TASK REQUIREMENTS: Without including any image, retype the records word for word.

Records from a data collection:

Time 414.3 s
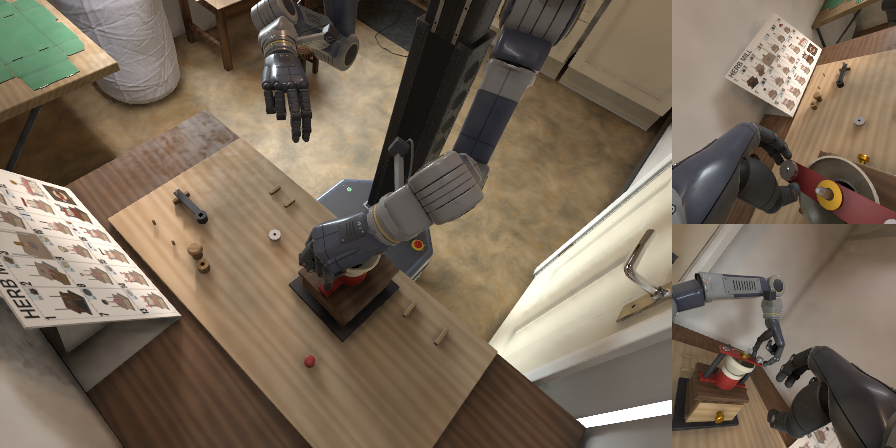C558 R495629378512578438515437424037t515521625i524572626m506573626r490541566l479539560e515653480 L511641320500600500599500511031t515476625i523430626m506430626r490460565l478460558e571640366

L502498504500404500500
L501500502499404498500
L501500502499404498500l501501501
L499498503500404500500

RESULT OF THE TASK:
Time 414.3 s
C558 R495629378512578438515437424037t515521625i524572626m506573626r490541566l479539560e515653480 L511641320500600500599500511031t515476625i523430626m506430626r490460565l478460558e571640366

L502498504500404500500
L501500502499404498500
L501500502499404498500l501501501
L499498503500404500500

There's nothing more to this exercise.